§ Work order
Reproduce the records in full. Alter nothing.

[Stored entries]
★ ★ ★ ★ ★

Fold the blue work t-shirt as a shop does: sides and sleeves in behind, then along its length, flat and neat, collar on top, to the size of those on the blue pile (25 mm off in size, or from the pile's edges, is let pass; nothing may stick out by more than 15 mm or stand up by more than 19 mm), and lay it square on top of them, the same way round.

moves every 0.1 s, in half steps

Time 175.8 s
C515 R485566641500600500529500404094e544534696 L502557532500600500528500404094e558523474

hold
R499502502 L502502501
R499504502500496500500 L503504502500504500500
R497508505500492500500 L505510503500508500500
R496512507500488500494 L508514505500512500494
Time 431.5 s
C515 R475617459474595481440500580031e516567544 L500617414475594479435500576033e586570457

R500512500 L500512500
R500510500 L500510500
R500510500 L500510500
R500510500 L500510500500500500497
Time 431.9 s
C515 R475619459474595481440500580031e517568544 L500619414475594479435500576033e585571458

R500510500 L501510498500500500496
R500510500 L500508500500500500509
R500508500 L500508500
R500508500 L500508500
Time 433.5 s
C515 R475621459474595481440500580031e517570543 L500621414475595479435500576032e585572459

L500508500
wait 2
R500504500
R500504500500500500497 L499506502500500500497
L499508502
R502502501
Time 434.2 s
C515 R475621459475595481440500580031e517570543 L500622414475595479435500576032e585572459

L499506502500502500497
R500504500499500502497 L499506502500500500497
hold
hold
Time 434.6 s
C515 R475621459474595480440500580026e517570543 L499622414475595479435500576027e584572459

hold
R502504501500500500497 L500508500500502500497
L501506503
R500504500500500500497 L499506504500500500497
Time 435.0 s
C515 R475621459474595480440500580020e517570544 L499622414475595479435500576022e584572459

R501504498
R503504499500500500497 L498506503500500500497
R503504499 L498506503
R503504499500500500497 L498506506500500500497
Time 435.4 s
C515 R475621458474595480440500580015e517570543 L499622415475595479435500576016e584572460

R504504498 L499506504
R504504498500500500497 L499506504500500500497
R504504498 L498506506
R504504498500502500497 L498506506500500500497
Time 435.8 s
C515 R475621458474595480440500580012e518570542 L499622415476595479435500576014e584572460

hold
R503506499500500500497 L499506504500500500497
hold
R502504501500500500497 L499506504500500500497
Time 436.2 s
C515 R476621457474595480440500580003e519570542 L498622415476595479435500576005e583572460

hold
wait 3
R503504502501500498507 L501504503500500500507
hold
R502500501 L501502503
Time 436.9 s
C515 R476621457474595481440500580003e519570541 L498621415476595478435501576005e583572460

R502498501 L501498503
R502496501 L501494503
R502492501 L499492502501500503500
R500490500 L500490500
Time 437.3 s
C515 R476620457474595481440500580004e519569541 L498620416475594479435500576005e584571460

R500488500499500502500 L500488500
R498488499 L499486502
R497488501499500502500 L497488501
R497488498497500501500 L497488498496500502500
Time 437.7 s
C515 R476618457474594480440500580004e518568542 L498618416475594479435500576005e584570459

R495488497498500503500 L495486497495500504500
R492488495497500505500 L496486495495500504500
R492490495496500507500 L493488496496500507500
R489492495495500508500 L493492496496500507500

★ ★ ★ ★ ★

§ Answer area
Fold the blue work t-shirt as a shop does: sides and sleeves in behind, then along its length, flat and neat, collar on top, to the size of those on the blue pile (25 mm off in size, or from the pile's edges, is let pass; nothing may stick out by more than 15 mm or stand up by more than 19 mm), and lay it square on top of them, the same way round.

moves every 0.1 s, in half steps

Time 175.8 s
C515 R485566641500600500529500404094e544534696 L502557532500600500528500404094e558523474

hold
R499502502 L502502501
R499504502500496500500 L503504502500504500500
R497508505500492500500 L505510503500508500500
R496512507500488500494 L508514505500512500494
Time 431.5 s
C515 R475617459474595481440500580031e516567544 L500617414475594479435500576033e586570457

R500512500 L500512500
R500510500 L500510500
R500510500 L500510500
R500510500 L500510500500500500497
Time 431.9 s
C515 R475619459474595481440500580031e517568544 L500619414475594479435500576033e585571458

R500510500 L501510498500500500496
R500510500 L500508500500500500509
R500508500 L500508500
R500508500 L500508500
Time 433.5 s
C515 R475621459474595481440500580031e517570543 L500621414475595479435500576032e585572459

L500508500
wait 2
R500504500
R500504500500500500497 L499506502500500500497
L499508502
R502502501
Time 434.2 s
C515 R475621459475595481440500580031e517570543 L500622414475595479435500576032e585572459

L499506502500502500497
R500504500499500502497 L499506502500500500497
hold
hold
Time 434.6 s
C515 R475621459474595480440500580026e517570543 L499622414475595479435500576027e584572459

hold
R502504501500500500497 L500508500500502500497
L501506503
R500504500500500500497 L499506504500500500497
Time 435.0 s
C515 R475621459474595480440500580020e517570544 L499622414475595479435500576022e584572459

R501504498
R503504499500500500497 L498506503500500500497
R503504499 L498506503
R503504499500500500497 L498506506500500500497
Time 435.4 s
C515 R475621458474595480440500580015e517570543 L499622415475595479435500576016e584572460

R504504498 L499506504
R504504498500500500497 L499506504500500500497
R504504498 L498506506
R504504498500502500497 L498506506500500500497
Time 435.8 s
C515 R475621458474595480440500580012e518570542 L499622415476595479435500576014e584572460

hold
R503506499500500500497 L499506504500500500497
hold
R502504501500500500497 L499506504500500500497
Time 436.2 s
C515 R476621457474595480440500580003e519570542 L498622415476595479435500576005e583572460

hold
wait 3
R503504502501500498507 L501504503500500500507
hold
R502500501 L501502503
Time 436.9 s
C515 R476621457474595481440500580003e519570541 L498621415476595478435501576005e583572460

R502498501 L501498503
R502496501 L501494503
R502492501 L499492502501500503500
R500490500 L500490500
Time 437.3 s
C515 R476620457474595481440500580004e519569541 L498620416475594479435500576005e584571460

R500488500499500502500 L500488500
R498488499 L499486502
R497488501499500502500 L497488501
R497488498497500501500 L497488498496500502500
Time 437.7 s
C515 R476618457474594480440500580004e518568542 L498618416475594479435500576005e584570459

R495488497498500503500 L495486497495500504500
R492488495497500505500 L496486495495500504500
R492490495496500507500 L493488496496500507500
R489492495495500508500 L493492496496500507500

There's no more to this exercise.